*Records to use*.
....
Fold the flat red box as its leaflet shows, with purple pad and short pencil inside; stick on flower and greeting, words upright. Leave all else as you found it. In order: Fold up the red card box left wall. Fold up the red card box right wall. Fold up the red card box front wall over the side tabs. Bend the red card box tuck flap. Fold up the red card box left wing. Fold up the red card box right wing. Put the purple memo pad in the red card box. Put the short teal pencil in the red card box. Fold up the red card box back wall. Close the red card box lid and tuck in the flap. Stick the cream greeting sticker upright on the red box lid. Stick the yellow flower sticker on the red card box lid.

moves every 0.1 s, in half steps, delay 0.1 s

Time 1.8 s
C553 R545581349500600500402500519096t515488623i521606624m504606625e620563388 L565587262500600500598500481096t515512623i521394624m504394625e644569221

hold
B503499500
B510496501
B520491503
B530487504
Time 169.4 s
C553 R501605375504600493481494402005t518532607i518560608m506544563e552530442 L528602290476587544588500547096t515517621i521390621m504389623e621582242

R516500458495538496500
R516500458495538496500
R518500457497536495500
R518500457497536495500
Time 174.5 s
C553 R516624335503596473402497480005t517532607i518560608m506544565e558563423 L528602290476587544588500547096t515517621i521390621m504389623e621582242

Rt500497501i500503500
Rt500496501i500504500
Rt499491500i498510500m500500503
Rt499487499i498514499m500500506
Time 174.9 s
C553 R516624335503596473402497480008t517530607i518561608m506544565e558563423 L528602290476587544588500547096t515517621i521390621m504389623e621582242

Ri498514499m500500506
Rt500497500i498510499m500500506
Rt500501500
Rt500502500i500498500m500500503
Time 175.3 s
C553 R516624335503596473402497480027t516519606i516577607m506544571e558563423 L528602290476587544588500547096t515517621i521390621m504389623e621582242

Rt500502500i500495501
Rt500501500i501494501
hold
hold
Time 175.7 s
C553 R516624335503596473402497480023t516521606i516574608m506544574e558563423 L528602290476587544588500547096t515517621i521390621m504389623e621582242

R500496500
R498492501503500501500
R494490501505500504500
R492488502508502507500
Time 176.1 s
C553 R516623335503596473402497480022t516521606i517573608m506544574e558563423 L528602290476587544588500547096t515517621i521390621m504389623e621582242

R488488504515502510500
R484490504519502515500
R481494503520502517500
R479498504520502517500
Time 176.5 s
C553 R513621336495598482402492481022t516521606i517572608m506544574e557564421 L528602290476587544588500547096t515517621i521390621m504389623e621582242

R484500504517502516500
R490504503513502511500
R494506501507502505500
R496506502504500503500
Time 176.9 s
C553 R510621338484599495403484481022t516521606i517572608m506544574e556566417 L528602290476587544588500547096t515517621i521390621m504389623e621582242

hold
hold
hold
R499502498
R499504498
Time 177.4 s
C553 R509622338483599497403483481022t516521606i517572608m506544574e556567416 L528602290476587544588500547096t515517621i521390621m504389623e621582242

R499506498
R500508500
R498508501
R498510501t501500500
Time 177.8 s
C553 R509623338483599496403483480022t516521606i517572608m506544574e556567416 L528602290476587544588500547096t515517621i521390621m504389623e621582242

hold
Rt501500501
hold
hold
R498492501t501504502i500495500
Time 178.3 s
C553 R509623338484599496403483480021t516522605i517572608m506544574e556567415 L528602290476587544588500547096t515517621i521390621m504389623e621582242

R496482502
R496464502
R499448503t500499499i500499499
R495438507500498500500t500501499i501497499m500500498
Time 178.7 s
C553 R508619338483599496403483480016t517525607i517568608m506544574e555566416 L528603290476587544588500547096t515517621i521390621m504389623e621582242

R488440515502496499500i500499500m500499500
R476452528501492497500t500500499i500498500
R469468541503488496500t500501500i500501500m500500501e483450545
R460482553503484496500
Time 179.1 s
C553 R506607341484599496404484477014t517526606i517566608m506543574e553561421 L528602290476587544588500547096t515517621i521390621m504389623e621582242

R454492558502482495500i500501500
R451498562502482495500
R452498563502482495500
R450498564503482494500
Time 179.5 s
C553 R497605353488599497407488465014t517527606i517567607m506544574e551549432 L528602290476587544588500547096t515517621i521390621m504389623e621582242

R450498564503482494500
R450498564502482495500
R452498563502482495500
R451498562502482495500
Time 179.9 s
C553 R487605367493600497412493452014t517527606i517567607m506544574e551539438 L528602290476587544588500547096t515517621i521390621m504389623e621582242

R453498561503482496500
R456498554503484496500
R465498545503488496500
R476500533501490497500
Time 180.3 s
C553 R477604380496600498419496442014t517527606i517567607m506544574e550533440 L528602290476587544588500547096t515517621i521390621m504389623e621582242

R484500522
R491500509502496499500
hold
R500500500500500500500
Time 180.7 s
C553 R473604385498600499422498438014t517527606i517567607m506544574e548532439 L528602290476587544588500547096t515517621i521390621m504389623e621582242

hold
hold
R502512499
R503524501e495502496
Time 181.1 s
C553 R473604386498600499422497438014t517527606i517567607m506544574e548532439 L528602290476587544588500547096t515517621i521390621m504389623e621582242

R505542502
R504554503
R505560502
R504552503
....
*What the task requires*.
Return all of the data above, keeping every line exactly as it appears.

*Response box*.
Fold the flat red box as its leaflet shows, with purple pad and short pencil inside; stick on flower and greeting, words upright. Leave all else as you found it. In order: Fold up the red card box left wall. Fold up the red card box right wall. Fold up the red card box front wall over the side tabs. Bend the red card box tuck flap. Fold up the red card box left wing. Fold up the red card box right wing. Put the purple memo pad in the red card box. Put the short teal pencil in the red card box. Fold up the red card box back wall. Close the red card box lid and tuck in the flap. Stick the cream greeting sticker upright on the red box lid. Stick the yellow flower sticker on the red card box lid.

moves every 0.1 s, in half steps, delay 0.1 s

Time 1.8 s
C553 R545581349500600500402500519096t515488623i521606624m504606625e620563388 L565587262500600500598500481096t515512623i521394624m504394625e644569221

hold
B503499500
B510496501
B520491503
B530487504
Time 169.4 s
C553 R501605375504600493481494402005t518532607i518560608m506544563e552530442 L528602290476587544588500547096t515517621i521390621m504389623e621582242

R516500458495538496500
R516500458495538496500
R518500457497536495500
R518500457497536495500
Time 174.5 s
C553 R516624335503596473402497480005t517532607i518560608m506544565e558563423 L528602290476587544588500547096t515517621i521390621m504389623e621582242

Rt500497501i500503500
Rt500496501i500504500
Rt499491500i498510500m500500503
Rt499487499i498514499m500500506
Time 174.9 s
C553 R516624335503596473402497480008t517530607i518561608m506544565e558563423 L528602290476587544588500547096t515517621i521390621m504389623e621582242

Ri498514499m500500506
Rt500497500i498510499m500500506
Rt500501500
Rt500502500i500498500m500500503
Time 175.3 s
C553 R516624335503596473402497480027t516519606i516577607m506544571e558563423 L528602290476587544588500547096t515517621i521390621m504389623e621582242

Rt500502500i500495501
Rt500501500i501494501
hold
hold
Time 175.7 s
C553 R516624335503596473402497480023t516521606i516574608m506544574e558563423 L528602290476587544588500547096t515517621i521390621m504389623e621582242

R500496500
R498492501503500501500
R494490501505500504500
R492488502508502507500
Time 176.1 s
C553 R516623335503596473402497480022t516521606i517573608m506544574e558563423 L528602290476587544588500547096t515517621i521390621m504389623e621582242

R488488504515502510500
R484490504519502515500
R481494503520502517500
R479498504520502517500
Time 176.5 s
C553 R513621336495598482402492481022t516521606i517572608m506544574e557564421 L528602290476587544588500547096t515517621i521390621m504389623e621582242

R484500504517502516500
R490504503513502511500
R494506501507502505500
R496506502504500503500
Time 176.9 s
C553 R510621338484599495403484481022t516521606i517572608m506544574e556566417 L528602290476587544588500547096t515517621i521390621m504389623e621582242

hold
hold
hold
R499502498
R499504498
Time 177.4 s
C553 R509622338483599497403483481022t516521606i517572608m506544574e556567416 L528602290476587544588500547096t515517621i521390621m504389623e621582242

R499506498
R500508500
R498508501
R498510501t501500500
Time 177.8 s
C553 R509623338483599496403483480022t516521606i517572608m506544574e556567416 L528602290476587544588500547096t515517621i521390621m504389623e621582242

hold
Rt501500501
hold
hold
R498492501t501504502i500495500
Time 178.3 s
C553 R509623338484599496403483480021t516522605i517572608m506544574e556567415 L528602290476587544588500547096t515517621i521390621m504389623e621582242

R496482502
R496464502
R499448503t500499499i500499499
R495438507500498500500t500501499i501497499m500500498
Time 178.7 s
C553 R508619338483599496403483480016t517525607i517568608m506544574e555566416 L528603290476587544588500547096t515517621i521390621m504389623e621582242

R488440515502496499500i500499500m500499500
R476452528501492497500t500500499i500498500
R469468541503488496500t500501500i500501500m500500501e483450545
R460482553503484496500
Time 179.1 s
C553 R506607341484599496404484477014t517526606i517566608m506543574e553561421 L528602290476587544588500547096t515517621i521390621m504389623e621582242

R454492558502482495500i500501500
R451498562502482495500
R452498563502482495500
R450498564503482494500
Time 179.5 s
C553 R497605353488599497407488465014t517527606i517567607m506544574e551549432 L528602290476587544588500547096t515517621i521390621m504389623e621582242

R450498564503482494500
R450498564502482495500
R452498563502482495500
R451498562502482495500
Time 179.9 s
C553 R487605367493600497412493452014t517527606i517567607m506544574e551539438 L528602290476587544588500547096t515517621i521390621m504389623e621582242

R453498561503482496500
R456498554503484496500
R465498545503488496500
R476500533501490497500
Time 180.3 s
C553 R477604380496600498419496442014t517527606i517567607m506544574e550533440 L528602290476587544588500547096t515517621i521390621m504389623e621582242

R484500522
R491500509502496499500
hold
R500500500500500500500
Time 180.7 s
C553 R473604385498600499422498438014t517527606i517567607m506544574e548532439 L528602290476587544588500547096t515517621i521390621m504389623e621582242

hold
hold
R502512499
R503524501e495502496
Time 181.1 s
C553 R473604386498600499422497438014t517527606i517567607m506544574e548532439 L528602290476587544588500547096t515517621i521390621m504389623e621582242

R505542502
R504554503
R505560502
R504552503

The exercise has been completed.